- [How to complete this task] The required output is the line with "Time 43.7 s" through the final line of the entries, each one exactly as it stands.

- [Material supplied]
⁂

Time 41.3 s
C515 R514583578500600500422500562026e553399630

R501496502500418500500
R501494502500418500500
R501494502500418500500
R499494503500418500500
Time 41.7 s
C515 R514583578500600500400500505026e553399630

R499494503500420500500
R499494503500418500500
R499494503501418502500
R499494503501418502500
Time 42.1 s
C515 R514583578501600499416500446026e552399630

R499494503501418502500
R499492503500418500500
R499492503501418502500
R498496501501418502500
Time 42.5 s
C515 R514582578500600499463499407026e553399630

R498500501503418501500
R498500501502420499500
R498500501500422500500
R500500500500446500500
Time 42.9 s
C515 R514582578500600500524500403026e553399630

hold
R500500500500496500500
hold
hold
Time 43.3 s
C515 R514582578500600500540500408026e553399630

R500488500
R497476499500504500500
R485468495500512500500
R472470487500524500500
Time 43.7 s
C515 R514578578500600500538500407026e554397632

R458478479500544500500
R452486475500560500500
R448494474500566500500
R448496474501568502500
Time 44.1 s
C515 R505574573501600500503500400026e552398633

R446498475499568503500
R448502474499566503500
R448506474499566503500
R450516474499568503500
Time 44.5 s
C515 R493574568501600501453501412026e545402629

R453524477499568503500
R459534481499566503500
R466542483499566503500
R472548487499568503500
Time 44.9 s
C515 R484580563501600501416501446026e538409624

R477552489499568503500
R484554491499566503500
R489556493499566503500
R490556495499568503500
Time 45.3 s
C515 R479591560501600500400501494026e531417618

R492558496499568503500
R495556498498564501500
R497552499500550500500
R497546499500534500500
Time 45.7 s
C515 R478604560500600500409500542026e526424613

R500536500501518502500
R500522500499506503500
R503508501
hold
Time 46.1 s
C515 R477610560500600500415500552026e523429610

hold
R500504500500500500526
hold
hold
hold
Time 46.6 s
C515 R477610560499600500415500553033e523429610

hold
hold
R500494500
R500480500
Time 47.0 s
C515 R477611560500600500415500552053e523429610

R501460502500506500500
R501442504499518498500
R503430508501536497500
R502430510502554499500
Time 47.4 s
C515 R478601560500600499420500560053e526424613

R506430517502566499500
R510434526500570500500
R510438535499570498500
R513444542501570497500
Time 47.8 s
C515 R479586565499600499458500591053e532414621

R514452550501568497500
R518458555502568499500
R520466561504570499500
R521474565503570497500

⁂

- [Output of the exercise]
Time 43.7 s
C515 R514578578500600500538500407026e554397632

R458478479500544500500
R452486475500560500500
R448494474500566500500
R448496474501568502500
Time 44.1 s
C515 R505574573501600500503500400026e552398633

R446498475499568503500
R448502474499566503500
R448506474499566503500
R450516474499568503500
Time 44.5 s
C515 R493574568501600501453501412026e545402629

R453524477499568503500
R459534481499566503500
R466542483499566503500
R472548487499568503500
Time 44.9 s
C515 R484580563501600501416501446026e538409624

R477552489499568503500
R484554491499566503500
R489556493499566503500
R490556495499568503500
Time 45.3 s
C515 R479591560501600500400501494026e531417618

R492558496499568503500
R495556498498564501500
R497552499500550500500
R497546499500534500500
Time 45.7 s
C515 R478604560500600500409500542026e526424613

R500536500501518502500
R500522500499506503500
R503508501
hold
Time 46.1 s
C515 R477610560500600500415500552026e523429610

hold
R500504500500500500526
hold
hold
hold
Time 46.6 s
C515 R477610560499600500415500553033e523429610

hold
hold
R500494500
R500480500
Time 47.0 s
C515 R477611560500600500415500552053e523429610

R501460502500506500500
R501442504499518498500
R503430508501536497500
R502430510502554499500
Time 47.4 s
C515 R478601560500600499420500560053e526424613

R506430517502566499500
R510434526500570500500
R510438535499570498500
R513444542501570497500
Time 47.8 s
C515 R479586565499600499458500591053e532414621

R514452550501568497500
R518458555502568499500
R520466561504570499500
R521474565503570497500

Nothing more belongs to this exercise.